Your score isn't just based on what you do, but also on how fast you do it. Let's examine how the score is calculated:

  lockdown(): boolean {
    // ... code

    // Count cleared lines
    this.Lines += clearedRows;

    // Add score for cleared rows
    if (clearedRows == 1) {
      this.addScore(40, true);
    } else if (clearedRows == 2) {
      this.addScore(40 * 2 * 2, true); // x2
    } else if (clearedRows == 3) {
      this.addScore(40 * 3 * 4, true); // x4
    } else if (clearedRows == 4) {
      this.addScore(40 * 4 * 8, true); // x8
    // ... more code

  addScore(baseScore: number, levelBoost: boolean) {
    let newScore = 0;
    if (levelBoost) {
      newScore += baseScore * (this.Level + 1);
    } else {
      newScore += baseScore;
    this.Score += newScore;

Dropping Blocks

First off, you get points for simply dropping blocks. The farther you drop a block, the more points you get. So, if you slam a block down 5 rows, you're going to get more points than if it just falls one row.

Clearing Rows

One row gives you 40 points. Clear four rows at once, and boom, you get a crazy 1280 points!

Level Multiplier

The higher the level you're on, the more points you earn for each row or drop. So as you get better and the game gets faster, your potential to score big also shoots up.

The GameGrid class

Our game grid is what holds all the Tetrominos. Think of it like a big box where you dump all your blocks. It's a 10x22 unit field, and the top two rows are hidden. The grid class takes care of clearing rows and checking for game over conditions.

Main Stuff the Grid Does:

  • Clear the Grid: When you start a new game, this method empties the grid so you have a clean slate to play.
  • Apply Sprites: This method places the Tetromino blocks onto the grid and checks if you cleared any rows.
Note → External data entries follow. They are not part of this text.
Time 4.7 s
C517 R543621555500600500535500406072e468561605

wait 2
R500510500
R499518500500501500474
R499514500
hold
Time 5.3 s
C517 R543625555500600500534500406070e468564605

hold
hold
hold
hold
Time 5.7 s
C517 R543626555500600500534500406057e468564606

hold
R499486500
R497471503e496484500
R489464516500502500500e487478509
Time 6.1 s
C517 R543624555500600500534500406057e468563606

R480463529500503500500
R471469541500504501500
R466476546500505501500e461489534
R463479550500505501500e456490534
The TetrominoFactory Class

Tetrominos are the different shapes you play with, like the square "O" or the long "I" shapes. Our TetrominoFactory class makes sure you get a random Tetromino each time.
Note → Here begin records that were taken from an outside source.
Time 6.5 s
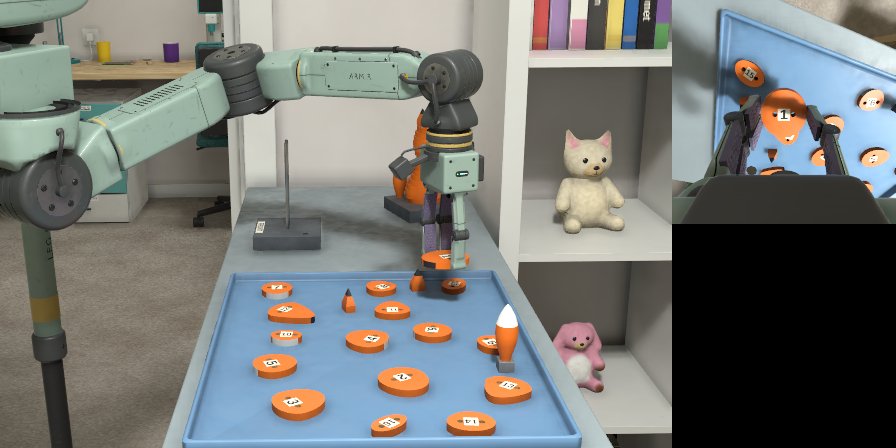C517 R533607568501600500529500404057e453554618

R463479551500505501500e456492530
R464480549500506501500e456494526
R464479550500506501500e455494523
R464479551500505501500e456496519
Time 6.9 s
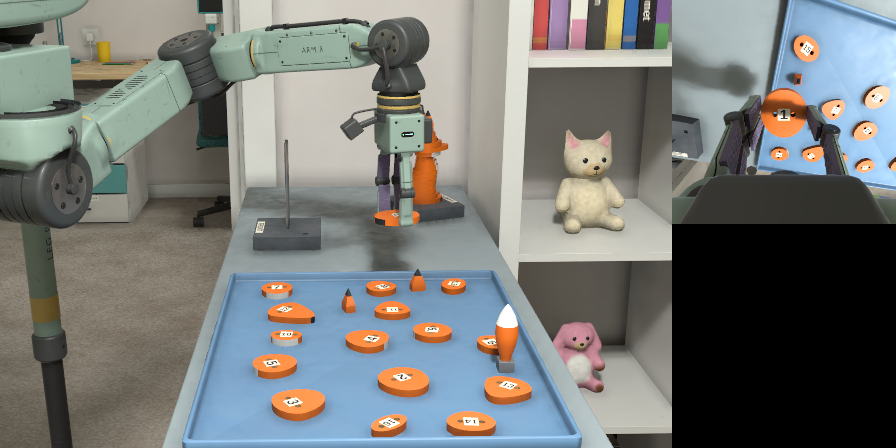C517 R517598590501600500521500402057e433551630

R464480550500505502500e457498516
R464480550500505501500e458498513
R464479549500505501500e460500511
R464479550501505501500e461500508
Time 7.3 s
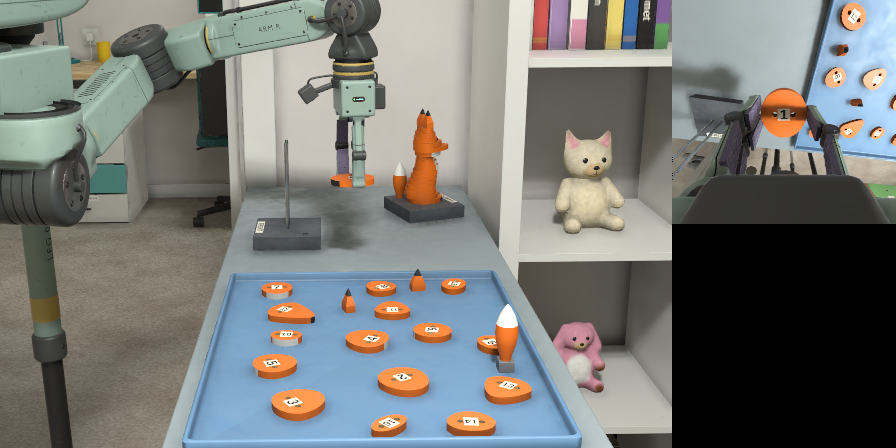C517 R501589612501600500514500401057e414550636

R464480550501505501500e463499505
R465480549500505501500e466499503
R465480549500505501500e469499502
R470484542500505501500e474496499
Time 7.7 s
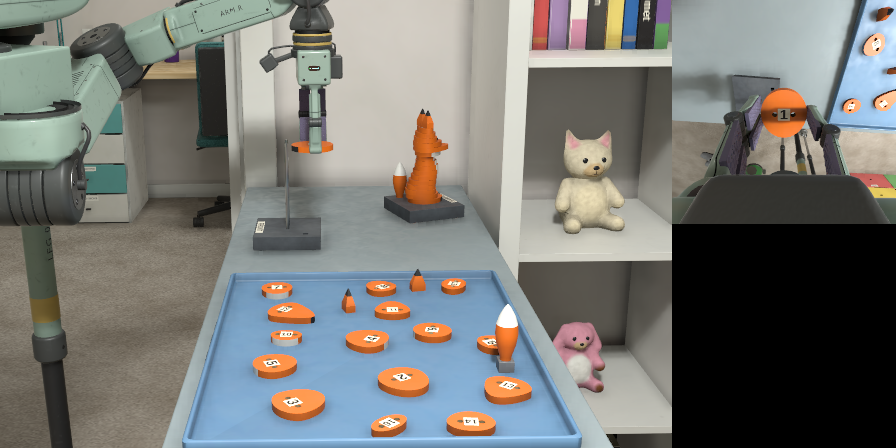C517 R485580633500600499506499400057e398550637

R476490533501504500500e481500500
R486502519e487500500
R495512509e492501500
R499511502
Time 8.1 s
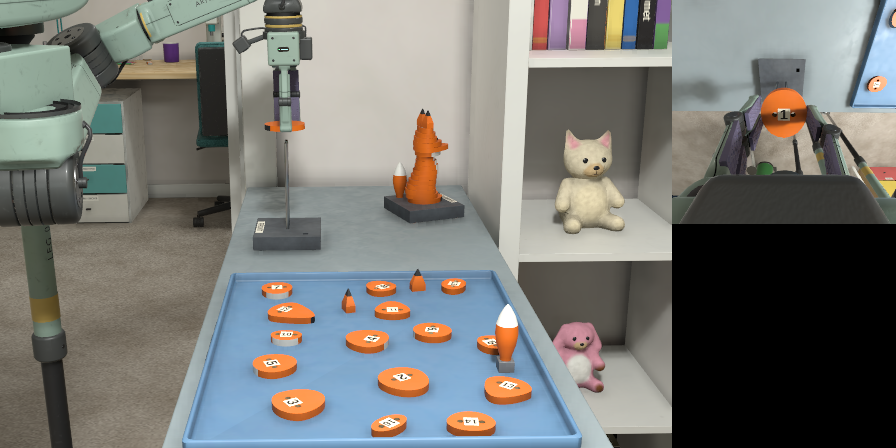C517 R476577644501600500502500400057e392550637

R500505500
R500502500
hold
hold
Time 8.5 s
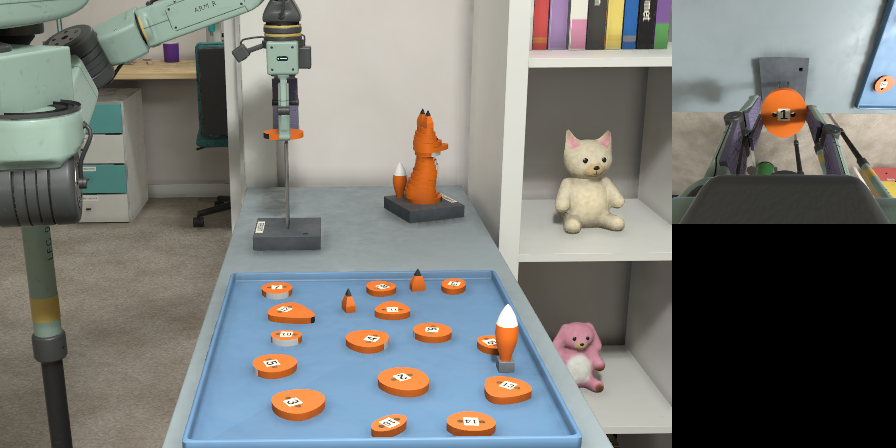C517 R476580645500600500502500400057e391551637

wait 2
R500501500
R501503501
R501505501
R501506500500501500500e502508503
Main Stuff the Tetromino Factory Do:

  • Get a Tetromino: Based on the type (like "I", "J", "L", etc.), it returns the Tetromino you'll play with.
  • Next Tetromino: If the inventory of Tetrominos is empty, it refills and then randomly picks the next Tetromino for you.

The BasePlayer and Player-classes

The Player-class handle tasks that is common for both human and computer-based players, like setting the current game, keeping track of the players name and stuff like that.

Extending on that, the Player class handle user input joining games, and handle the network traffic between browser and server.

We dont't go through the files in detail, but be sure to examine them, and add them you your project folder. All files are listed at the top of this article.

Wrapping Up

That's it for the single-player mode! The server handles all these calculations to make sure the game runs smoothly.